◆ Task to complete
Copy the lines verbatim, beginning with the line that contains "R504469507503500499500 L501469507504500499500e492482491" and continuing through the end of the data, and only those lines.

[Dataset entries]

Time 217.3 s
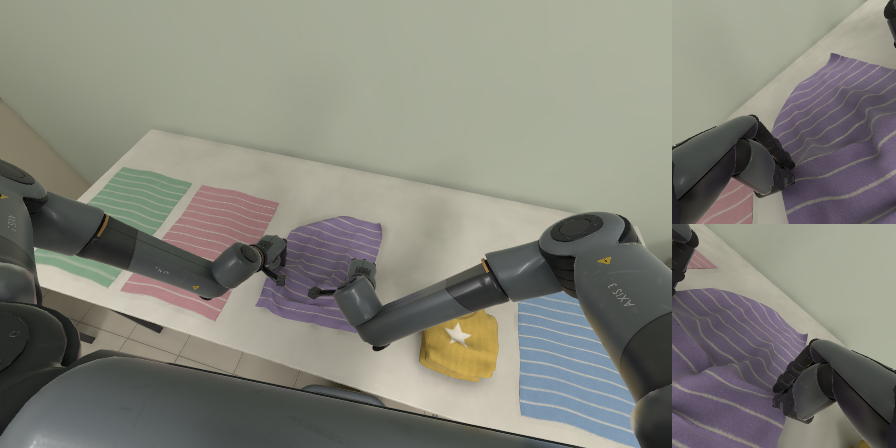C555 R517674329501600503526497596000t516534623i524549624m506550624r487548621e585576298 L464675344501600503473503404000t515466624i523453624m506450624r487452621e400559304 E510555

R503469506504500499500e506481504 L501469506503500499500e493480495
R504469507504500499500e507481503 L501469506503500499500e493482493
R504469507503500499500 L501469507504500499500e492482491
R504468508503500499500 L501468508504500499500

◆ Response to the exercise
R504469507503500499500 L501469507504500499500e492482491
R504468508503500499500 L501468508504500499500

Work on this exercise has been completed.